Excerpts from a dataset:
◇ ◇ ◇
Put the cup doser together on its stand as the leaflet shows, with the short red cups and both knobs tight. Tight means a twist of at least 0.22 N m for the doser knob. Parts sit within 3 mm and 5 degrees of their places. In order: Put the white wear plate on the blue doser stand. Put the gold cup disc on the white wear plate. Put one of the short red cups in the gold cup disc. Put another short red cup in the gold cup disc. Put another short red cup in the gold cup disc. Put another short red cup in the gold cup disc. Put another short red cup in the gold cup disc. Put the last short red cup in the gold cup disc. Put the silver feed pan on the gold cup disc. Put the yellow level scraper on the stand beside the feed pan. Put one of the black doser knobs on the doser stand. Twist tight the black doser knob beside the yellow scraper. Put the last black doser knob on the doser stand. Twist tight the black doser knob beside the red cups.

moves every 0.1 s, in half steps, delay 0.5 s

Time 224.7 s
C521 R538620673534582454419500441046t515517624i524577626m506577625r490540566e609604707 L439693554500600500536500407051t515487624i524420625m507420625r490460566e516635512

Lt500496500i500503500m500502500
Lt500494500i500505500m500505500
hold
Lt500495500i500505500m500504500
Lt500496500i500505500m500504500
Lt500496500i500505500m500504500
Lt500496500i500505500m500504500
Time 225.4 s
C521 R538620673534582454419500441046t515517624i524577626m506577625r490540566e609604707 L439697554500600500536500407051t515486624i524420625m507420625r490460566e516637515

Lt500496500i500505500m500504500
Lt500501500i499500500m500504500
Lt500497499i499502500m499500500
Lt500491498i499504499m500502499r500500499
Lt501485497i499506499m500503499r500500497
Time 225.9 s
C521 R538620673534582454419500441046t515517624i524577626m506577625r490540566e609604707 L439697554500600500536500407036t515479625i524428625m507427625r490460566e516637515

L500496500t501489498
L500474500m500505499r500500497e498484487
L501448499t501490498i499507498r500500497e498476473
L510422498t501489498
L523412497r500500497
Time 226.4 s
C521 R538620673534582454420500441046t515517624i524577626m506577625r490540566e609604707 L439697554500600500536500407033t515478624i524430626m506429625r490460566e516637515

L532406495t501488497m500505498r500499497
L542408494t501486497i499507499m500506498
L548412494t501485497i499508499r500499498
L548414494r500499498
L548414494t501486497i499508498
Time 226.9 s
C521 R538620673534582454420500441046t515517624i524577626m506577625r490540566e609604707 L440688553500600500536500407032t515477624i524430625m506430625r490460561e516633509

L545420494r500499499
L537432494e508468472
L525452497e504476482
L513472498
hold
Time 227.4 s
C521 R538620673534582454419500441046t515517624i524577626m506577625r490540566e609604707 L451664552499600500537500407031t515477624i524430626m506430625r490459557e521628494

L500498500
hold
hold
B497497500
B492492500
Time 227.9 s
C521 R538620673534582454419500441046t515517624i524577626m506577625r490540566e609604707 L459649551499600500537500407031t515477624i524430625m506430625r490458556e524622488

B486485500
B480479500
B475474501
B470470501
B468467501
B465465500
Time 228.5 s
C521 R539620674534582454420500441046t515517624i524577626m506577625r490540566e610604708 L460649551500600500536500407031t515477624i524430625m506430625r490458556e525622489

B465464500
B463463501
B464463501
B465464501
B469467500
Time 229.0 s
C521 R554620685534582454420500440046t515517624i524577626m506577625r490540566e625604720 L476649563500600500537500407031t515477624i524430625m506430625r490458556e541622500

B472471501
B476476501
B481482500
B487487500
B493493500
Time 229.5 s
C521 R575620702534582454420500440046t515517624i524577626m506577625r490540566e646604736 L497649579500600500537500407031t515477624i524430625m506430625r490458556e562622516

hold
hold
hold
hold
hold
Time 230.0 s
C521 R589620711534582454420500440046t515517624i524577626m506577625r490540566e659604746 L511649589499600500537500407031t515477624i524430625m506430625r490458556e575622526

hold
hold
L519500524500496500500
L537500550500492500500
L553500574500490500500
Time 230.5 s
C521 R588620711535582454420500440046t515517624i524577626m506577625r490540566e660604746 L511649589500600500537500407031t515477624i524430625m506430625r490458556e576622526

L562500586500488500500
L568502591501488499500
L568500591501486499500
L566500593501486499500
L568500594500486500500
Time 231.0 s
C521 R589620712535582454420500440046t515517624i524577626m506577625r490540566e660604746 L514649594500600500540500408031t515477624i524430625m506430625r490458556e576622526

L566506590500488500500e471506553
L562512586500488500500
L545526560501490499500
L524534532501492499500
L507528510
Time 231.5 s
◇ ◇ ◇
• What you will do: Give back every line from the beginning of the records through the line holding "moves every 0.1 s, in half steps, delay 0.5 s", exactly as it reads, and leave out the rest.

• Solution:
Put the cup doser together on its stand as the leaflet shows, with the short red cups and both knobs tight. Tight means a twist of at least 0.22 N m for the doser knob. Parts sit within 3 mm and 5 degrees of their places. In order: Put the white wear plate on the blue doser stand. Put the gold cup disc on the white wear plate. Put one of the short red cups in the gold cup disc. Put another short red cup in the gold cup disc. Put another short red cup in the gold cup disc. Put another short red cup in the gold cup disc. Put another short red cup in the gold cup disc. Put the last short red cup in the gold cup disc. Put the silver feed pan on the gold cup disc. Put the yellow level scraper on the stand beside the feed pan. Put one of the black doser knobs on the doser stand. Twist tight the black doser knob beside the yellow scraper. Put the last black doser knob on the doser stand. Twist tight the black doser knob beside the red cups.

moves every 0.1 s, in half steps, delay 0.5 s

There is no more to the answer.